Eficiencia energética: una premisa del siglo XXI que convierte al Anexo A en un edificio público sustentable

El arquitecto Leandro Villanueva, Subdirector de Obras y Proyectos de la HCDN, explica que, hace 40 años, el uso de la energía no era un problema consciente. Pero repensar un edificio público en el siglo XXI requiere tomar este tema en consideración.

El edificio Anexo A de la HCDN fue diseñado a mediados de la década de 1960 y, con reformas al proyecto original, concluido durante la década de 1980. Treinta años después de su inauguración, este edificio de 55.000 metros cuadrados, muy deteriorado por el paso del tiempo, está siendo rediseñado e intervenido profundamente en el marco del PRIE. Las obras están muy avanzadas y en ellas se concreta el concepto de aprovechamiento energético.

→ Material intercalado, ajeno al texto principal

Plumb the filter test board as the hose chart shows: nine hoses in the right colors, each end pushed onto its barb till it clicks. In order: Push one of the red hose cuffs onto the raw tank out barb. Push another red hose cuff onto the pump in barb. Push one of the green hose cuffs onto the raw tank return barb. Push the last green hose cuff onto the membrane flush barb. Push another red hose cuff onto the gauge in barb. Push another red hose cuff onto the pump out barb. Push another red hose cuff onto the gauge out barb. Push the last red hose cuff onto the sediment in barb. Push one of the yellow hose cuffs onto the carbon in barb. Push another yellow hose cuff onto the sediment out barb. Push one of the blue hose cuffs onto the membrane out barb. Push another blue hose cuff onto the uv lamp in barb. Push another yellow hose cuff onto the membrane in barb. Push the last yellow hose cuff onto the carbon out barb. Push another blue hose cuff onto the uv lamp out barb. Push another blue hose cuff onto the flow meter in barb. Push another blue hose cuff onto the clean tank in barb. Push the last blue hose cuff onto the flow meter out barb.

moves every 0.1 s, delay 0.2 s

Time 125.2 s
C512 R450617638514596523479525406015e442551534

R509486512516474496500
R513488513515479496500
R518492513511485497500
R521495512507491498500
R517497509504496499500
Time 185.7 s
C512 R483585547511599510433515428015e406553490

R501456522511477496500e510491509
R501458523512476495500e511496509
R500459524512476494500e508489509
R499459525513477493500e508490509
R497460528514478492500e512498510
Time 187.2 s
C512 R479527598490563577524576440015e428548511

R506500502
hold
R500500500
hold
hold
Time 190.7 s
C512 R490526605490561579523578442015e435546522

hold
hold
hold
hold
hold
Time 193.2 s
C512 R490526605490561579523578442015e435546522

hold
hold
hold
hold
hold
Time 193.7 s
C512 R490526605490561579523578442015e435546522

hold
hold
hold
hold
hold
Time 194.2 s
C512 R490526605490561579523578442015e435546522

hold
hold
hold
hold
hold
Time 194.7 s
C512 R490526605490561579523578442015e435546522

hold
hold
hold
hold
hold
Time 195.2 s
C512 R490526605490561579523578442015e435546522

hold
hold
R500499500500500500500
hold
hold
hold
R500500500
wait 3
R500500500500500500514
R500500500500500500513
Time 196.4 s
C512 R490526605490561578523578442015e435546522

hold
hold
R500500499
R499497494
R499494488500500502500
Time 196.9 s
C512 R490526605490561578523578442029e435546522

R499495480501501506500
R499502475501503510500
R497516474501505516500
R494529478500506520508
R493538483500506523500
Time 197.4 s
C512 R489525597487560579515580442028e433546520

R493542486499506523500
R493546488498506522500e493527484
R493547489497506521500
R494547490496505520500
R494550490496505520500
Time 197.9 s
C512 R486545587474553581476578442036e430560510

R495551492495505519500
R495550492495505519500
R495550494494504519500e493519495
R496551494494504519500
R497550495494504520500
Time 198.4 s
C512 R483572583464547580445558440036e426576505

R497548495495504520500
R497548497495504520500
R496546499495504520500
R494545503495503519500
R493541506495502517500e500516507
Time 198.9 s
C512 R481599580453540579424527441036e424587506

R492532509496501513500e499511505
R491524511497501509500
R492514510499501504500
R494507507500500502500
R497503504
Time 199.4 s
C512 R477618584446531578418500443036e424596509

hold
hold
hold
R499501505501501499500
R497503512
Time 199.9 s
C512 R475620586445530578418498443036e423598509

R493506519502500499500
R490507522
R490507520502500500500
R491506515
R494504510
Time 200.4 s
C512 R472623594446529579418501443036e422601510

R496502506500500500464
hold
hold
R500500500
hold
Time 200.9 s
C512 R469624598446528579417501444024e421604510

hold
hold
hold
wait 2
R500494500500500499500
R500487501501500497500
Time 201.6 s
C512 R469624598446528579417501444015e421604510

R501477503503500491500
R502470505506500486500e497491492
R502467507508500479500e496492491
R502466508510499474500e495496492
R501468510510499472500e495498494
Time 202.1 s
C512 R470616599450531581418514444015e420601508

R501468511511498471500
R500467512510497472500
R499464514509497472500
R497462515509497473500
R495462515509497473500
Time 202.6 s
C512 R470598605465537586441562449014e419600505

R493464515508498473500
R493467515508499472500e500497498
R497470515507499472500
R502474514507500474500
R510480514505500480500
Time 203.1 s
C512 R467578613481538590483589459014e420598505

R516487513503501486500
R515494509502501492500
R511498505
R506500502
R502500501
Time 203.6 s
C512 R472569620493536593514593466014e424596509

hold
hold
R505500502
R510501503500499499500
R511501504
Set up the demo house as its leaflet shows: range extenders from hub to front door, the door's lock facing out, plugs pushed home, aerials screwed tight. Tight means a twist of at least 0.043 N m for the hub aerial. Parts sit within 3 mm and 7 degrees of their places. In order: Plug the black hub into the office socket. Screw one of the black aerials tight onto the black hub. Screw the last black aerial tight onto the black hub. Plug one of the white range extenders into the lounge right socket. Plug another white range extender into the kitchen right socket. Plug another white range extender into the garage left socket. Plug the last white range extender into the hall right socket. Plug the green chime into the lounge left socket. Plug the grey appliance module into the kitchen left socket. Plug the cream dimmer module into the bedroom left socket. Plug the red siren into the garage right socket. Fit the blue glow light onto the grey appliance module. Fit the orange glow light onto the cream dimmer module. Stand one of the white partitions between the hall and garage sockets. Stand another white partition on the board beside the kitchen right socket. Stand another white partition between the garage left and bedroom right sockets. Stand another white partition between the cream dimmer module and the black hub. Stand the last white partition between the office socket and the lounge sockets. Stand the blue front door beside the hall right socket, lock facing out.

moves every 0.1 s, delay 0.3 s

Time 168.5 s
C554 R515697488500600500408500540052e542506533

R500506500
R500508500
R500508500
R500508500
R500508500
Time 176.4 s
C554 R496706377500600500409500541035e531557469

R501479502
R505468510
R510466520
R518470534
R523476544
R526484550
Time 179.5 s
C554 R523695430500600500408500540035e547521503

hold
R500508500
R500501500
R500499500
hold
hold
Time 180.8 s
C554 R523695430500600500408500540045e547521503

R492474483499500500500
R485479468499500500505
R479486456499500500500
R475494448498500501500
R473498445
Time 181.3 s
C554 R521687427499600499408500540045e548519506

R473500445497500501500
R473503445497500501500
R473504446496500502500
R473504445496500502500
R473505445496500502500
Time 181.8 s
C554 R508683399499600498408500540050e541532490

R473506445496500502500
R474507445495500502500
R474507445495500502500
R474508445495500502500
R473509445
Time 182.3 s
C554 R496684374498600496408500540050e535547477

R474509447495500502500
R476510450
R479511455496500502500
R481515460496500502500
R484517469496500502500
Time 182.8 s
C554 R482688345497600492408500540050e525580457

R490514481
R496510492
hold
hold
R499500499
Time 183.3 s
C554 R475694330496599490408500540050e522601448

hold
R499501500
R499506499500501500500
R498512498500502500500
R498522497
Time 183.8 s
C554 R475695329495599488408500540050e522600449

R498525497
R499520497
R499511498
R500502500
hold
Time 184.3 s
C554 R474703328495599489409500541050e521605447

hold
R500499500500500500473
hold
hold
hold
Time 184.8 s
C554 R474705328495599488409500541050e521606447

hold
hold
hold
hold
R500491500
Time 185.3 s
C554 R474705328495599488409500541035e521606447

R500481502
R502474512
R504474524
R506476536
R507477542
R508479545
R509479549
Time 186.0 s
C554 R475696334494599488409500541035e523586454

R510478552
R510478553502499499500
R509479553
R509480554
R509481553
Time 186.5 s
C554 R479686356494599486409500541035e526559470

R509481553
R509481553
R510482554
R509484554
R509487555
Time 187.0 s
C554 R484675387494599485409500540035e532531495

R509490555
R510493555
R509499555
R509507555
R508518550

De acuerdo con la Agencia Internacional de Energía, los edificios construidos son responsables de más de 40% del consumo de energía a nivel mundial. En respuesta a al problema mundial de crisis energética, aparece una tendencia denominada "edificios verdes", que busca aprovechar los recursos renovables, disminuir el gasto de energía y la emisión de desperdicios. Los atributos principales de los edificios verdes son: aumento sobre el control de la ventilación, manejo de la temperatura, optimización de la luz natural y mejor aprovechamiento de la energía eléctrica.

 

Ahorro de energía en el movimiento: el punto de partida

El movimiento y el traslado de los trabajadores entre los edificios de la manzana legislativa era una de las mayores pérdidas de tiempo y energía que había que solucionar, explica el Arquitecto Villanueva. Era necesario conectar el anexo A con los otros dos edificios nuevos construidos sobre la calle Hipólito Yrigoyen, y generar un acceso único común para cumplir con algunas premisas del rediseño: redistribuir los habitantes de los edificios, optimizar los usos por sectores, minimizar los traslados y centralizar el control. La reforma también tuvo en cuenta la provisión de rampas de acceso para discapacitados a todos los sectores del edificio y la instalación de escaleras mecánicas desde el hall al entrepiso uno, que conecta con los demás edificios de la manzana legislativa. Para concretar el proyecto era necesario demoler sectores construidos para generar un pulmón verde.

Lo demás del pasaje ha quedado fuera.